Niemieccy rolnicy zorganizowali we wtorek największą demonstrację od czasów upadku Muru Berlińskiego na znak protestu przeciwko polityce państwa.
? Zapraszamy do stołu – chcemy rozmawiać ze sobą, a nie ponad sobą: wzywamy do negocjacji między rolnikami, dwoma federalnymi ministrami rolnictwa i środowiska, Julią Klöckner i Svenją Schulze, a także wiodącymi i odpowiedzialnymi organizacjami pozarządowymi ? brzmiał główny postulat niemieckich rolników.

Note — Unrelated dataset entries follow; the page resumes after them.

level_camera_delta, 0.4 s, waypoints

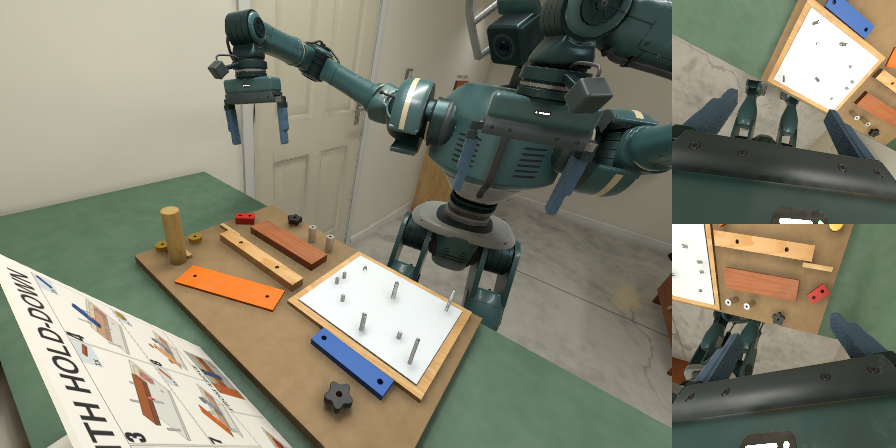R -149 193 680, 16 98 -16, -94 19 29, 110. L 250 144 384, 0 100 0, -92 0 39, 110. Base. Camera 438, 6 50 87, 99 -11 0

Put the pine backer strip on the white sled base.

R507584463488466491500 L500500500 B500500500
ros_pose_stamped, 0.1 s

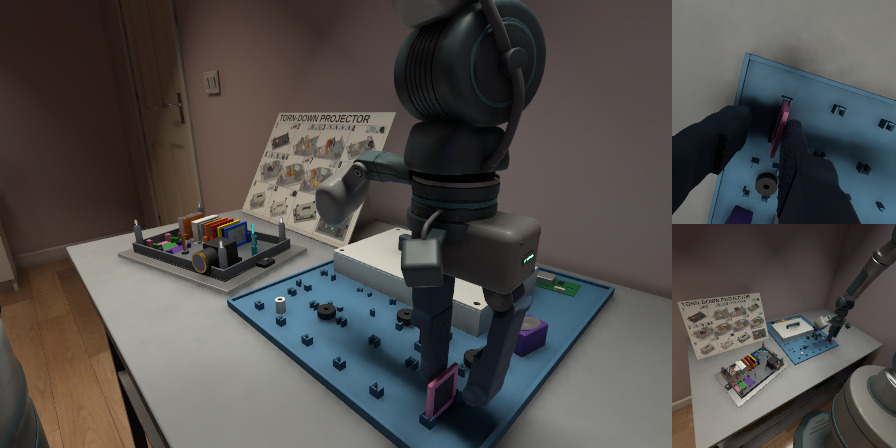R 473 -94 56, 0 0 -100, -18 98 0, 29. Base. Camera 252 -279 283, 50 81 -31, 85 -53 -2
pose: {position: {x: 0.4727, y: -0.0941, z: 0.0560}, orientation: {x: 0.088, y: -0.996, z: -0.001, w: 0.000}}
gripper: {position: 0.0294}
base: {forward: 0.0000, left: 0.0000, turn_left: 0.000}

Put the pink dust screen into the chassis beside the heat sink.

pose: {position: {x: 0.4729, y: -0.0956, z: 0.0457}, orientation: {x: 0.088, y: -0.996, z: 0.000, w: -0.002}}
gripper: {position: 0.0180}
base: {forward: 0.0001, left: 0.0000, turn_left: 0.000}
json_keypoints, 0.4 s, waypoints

Głównym celem rolników jest możliwość zabrania głosu w sprawach dotyczących polityki rolnej oraz w kwestiach dotyczących polityki ochrony środowiska i dobrostanu zwierząt, a także sprawiedliwe traktowanie wykonywanego przez nich zawodu w społeczeństwie. Dla większości rolników coraz bardziej rygorystyczne wymogi dotyczące ochrony klimatu i środowiska są niezrozumiałe i przesadzone, co wywołuje wśród nich frustrację.
Zgodnie z wcześniejszymi zapowiedziami, Julia Klöckner oraz Svenja Schulze pojawiły się na proteście i zaplanowały przemówienie. Z szczególnie zimnym przyjęciem spotkała się minister środowiska, która próbowała uzasadnić wprowadzenie przez rząd pakietu rolnego. Kiedy prezentowała szczegóły, została wygwizdana przez rolników.
Centralnym miejscem protestu była brama Brama Brandenburska, gdzie już w nocy zaczęli gromadzić się rolnicy z różnych regionów Niemiec. Szacuje się, że w proteście udział wzięło około 10 tys. rolników, a na ulice Berlina wjechało około 5 tys. ciągników.